İzmir’de yaşanan bir trajedi, şehirdeki elektrik altyapısının eksiklikleri ve buna bağlı sorumlulukların yetersizliği üzerine tartışmalara neden oldu. 44 yaşındaki İnanç Öktemay ve 23 yaşındaki tıp fakültesi öğrencisi Özge Ceren Deniz’in elektrik akımına kapılarak hayatını kaybetmesine neden olan olayla ilgili açılan davanın ikinci duruşması, birçok kişinin dikkatini çekti. Duruşma sonrası adliye önünde yapılan açıklamalar, olayın hem hukuki boyutunu hem de yaşanan derin acıyı gözler önüne serdi.

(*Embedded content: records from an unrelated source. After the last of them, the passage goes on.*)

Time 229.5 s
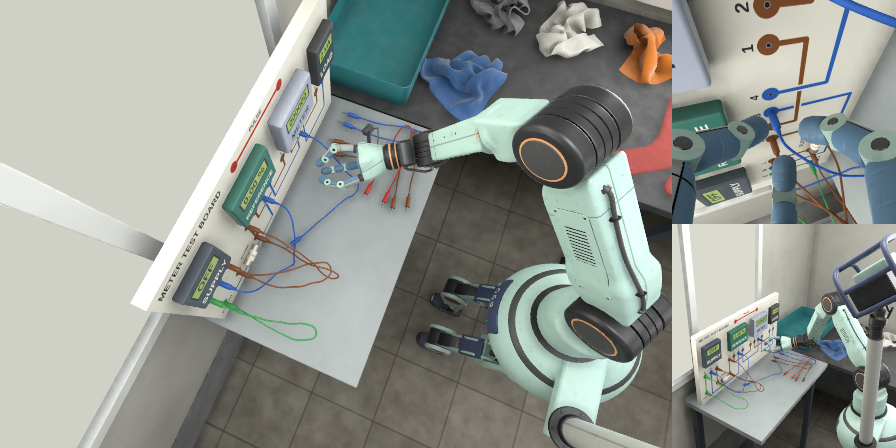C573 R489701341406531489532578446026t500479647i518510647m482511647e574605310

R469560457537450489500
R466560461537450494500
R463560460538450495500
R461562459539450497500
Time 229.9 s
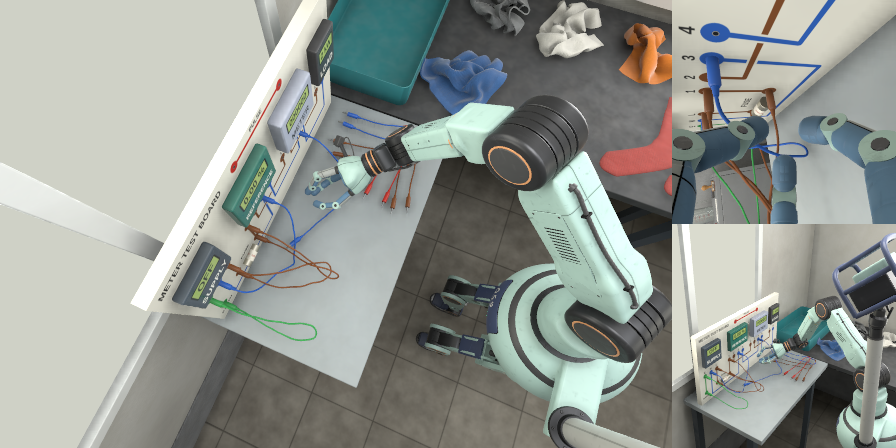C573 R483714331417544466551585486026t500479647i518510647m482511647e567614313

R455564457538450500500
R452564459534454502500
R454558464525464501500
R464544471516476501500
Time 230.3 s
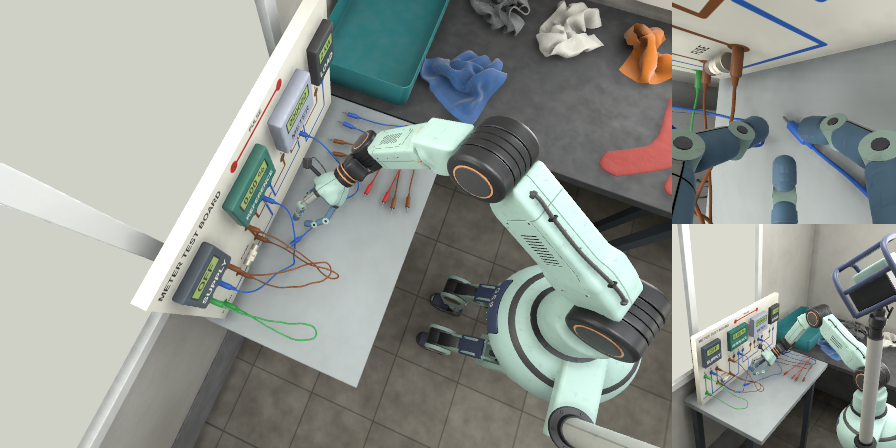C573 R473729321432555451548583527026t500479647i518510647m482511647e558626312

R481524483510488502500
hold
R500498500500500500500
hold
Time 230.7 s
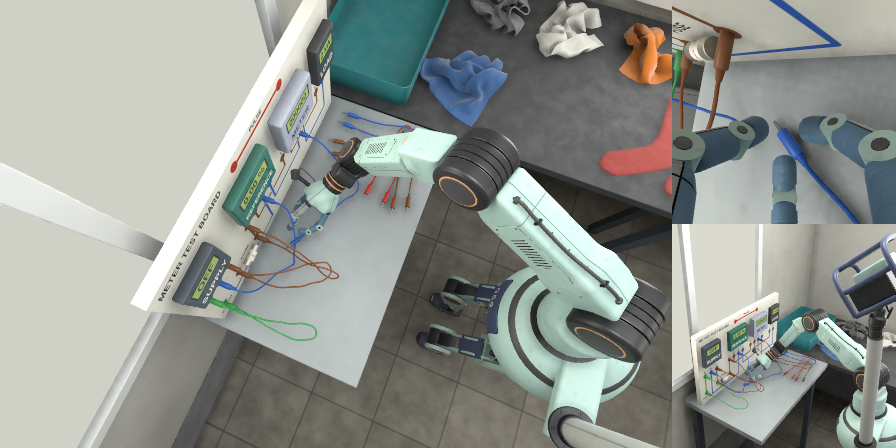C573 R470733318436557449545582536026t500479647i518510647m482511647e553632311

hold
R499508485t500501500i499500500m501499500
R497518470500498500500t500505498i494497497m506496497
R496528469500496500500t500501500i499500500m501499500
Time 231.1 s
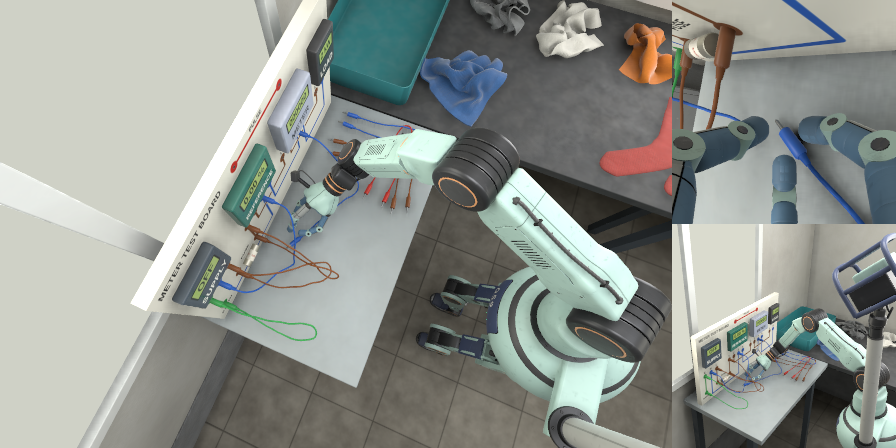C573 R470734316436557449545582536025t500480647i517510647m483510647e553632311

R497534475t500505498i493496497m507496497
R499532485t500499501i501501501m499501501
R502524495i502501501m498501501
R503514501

Özge Ceren Deniz’in babası Ahmet Abi, hukuk mücadelesini sürdürerek, kızının ve yaşamını yitiren İnanç Öktemay’ın yaşadığı durumu dile getirdi. Avukatı Ayşe Sarıçiçek, olayın meydana geldiği yerdeki kusurları net bir biçimde vurgulayarak, “Hem İZSU hem de Gediz Elektrik, görevlerini ve sorumluluklarını yerine getirmemiştir” dedi. Ayşe Sarıçiçek, bu iki kurumun işbirliği yapmamış olmalarının, olayın sonuçlanmasındaki en büyük etken olduğunu belirtti. Olayın gerçekleşmesinin ardından otopsi raporlarının beklendiği dönemlerde, kutsal yasaların yanı sıra toplumsal açıdan da büyük bir boşluğun yaşandığını ifade etti.

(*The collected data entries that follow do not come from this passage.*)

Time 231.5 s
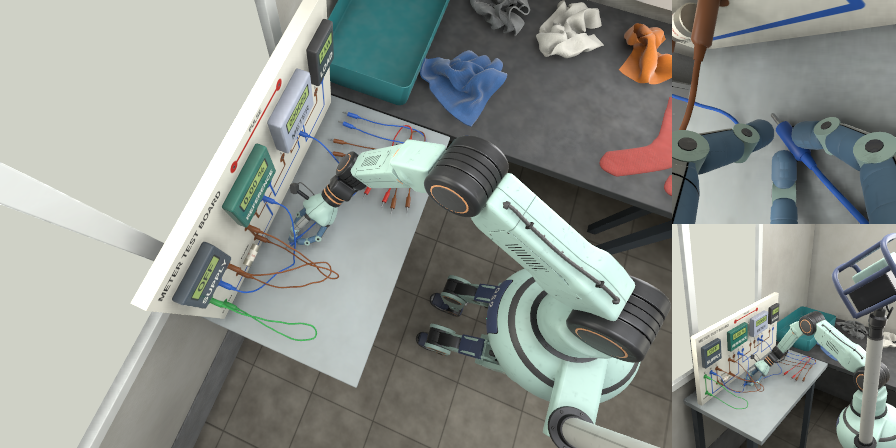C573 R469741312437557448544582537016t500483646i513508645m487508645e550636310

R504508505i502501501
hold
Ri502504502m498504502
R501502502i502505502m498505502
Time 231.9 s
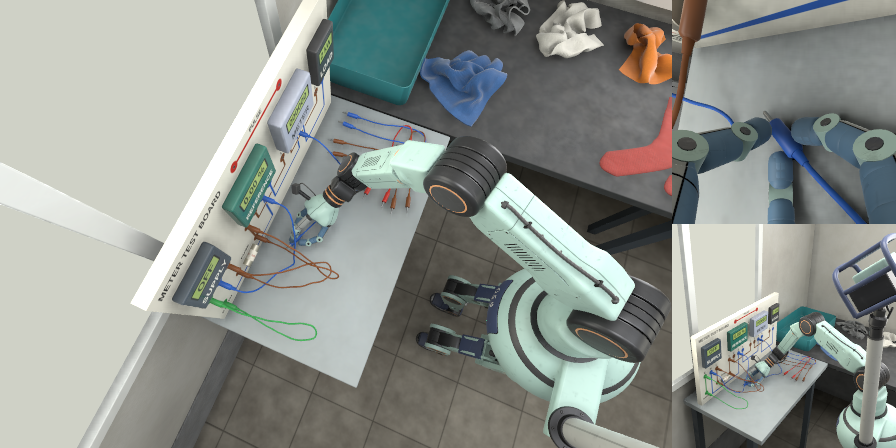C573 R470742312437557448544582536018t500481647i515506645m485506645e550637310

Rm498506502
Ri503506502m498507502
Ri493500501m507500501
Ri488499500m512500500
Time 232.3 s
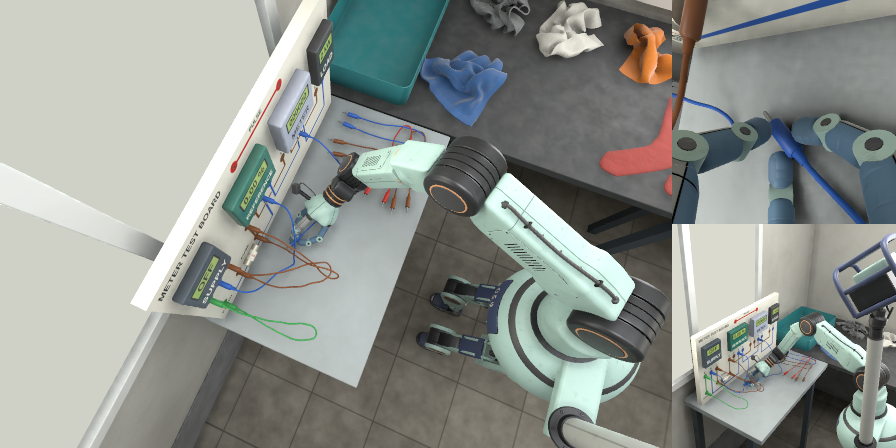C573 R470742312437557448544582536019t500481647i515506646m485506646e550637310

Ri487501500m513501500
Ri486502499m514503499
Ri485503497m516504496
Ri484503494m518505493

Konuşmalarda, Özge Ceren Deniz’in şu an bir tıp fakültesi öğrencisi olarak beyaz önlüğüyle stajyerlik yapıyor olması gerektiği de vurgulandı. Ancak maalesef, Özge ve İnanç, 126 gündür hayatlarını kaybettikleri yere gömülmüş durumdalar. Avukatı, “Olay mahallinde ölüm çukuru oluşturulmuş durumu var. Ölüm, sanki orada beklemiş. Korkunç bir tabloyla karşılaşmamak için çeşitli önlemler alınmalıydı” dedi.
Ahmet Abi, kızının kaybı üzerine, “Çocuklarımıza verdiğimiz eğitimle, gelecekteki hayatlarını inşa etmeleri için uğraşırken, bu türden kayıplar yaşanıyor. Olay, zincirleme bir ihmalin sonucu olarak ortaya çıktı” diye belirtti. Yaşadığı acıyı dile getirirken, Türk adalet sistemine güven duyduğunu ifade ederek, “Adaletin tecelli etmesini bekliyorum. Her iki kurum, suçlarını birbirlerine atarak sorumluluktan kaçıyorlar” dedi.

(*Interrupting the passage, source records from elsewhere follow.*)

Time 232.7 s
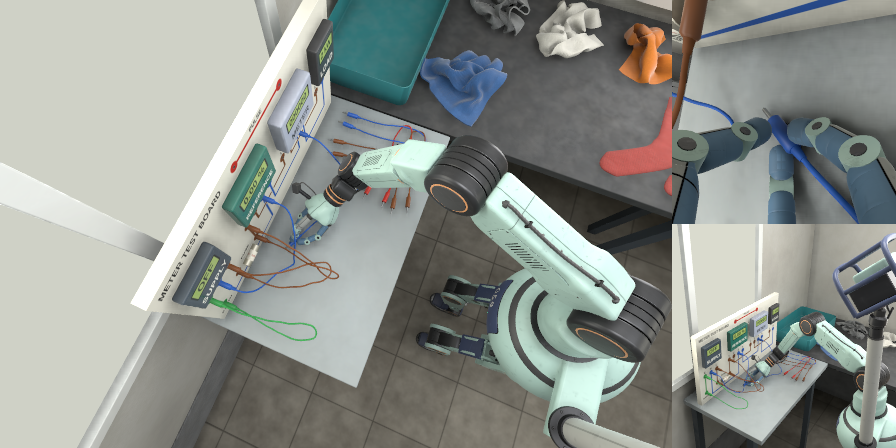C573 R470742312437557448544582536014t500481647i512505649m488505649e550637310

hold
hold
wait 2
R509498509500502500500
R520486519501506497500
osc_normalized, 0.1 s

İnanç Öktemay’ın yeğeni Berfin Öktemay da duygularını dile getirerek, bu tür bir ihmalkarlığın sonuçlarının ölüm olduğunu ve geri dönüşünün olmadığını vurguladı. “Herkes, işini düzgün bir şekilde yapmak zorunda. Bu durumu kimse hayal edemez,” diyen Berfin, olayın toplumda yarattığı derin etkiyi ifade etti. Ayrıca, “Adliye koridorlarına gelmek istemeyen bir şey var. Keşke bu insanların hayatlarının ne kadar kıymetli olduğunu görebilselerdi” şeklinde konuştu.
Yaşanan bu olay ve sonrasında gelişen süreç, İzmir’deki elektrik altyapısının ne kadar eksik olduğunu tekrar gündeme getirdi. Altyapı sorunları ve sorumlulukların paylaşımındaki belirsizlikler, kamuoyunda ciddi bir rahatsızlık yaratmıştır. Ailelerin adalet bekleyişi ise, Türkiye’nin adalet sisteminin güvenirliği üzerine bir sorgulama gerçekleştirmektedir. Özellikle gençlerin, geleceği inşa etme sürecinde karşılaştıkları bu tür kazalar, toplumda yasaların ne denli etkin bir biçimde uygulandığına dair endişeleri artırmıştır.
Özetle, İzmir’de kaybedilen insan yaşamları üzerinden ortaya çıkan hukuk mücadelesi, hem bireysel acılar hem de toplumsal sorumluluklar açısından önemli bir tartışma başlatmıştır. Yaşanan bu süreçte, adaletin tecelli etmesi için ailelerin ve toplumun sesinin duyulması gerekmektedir.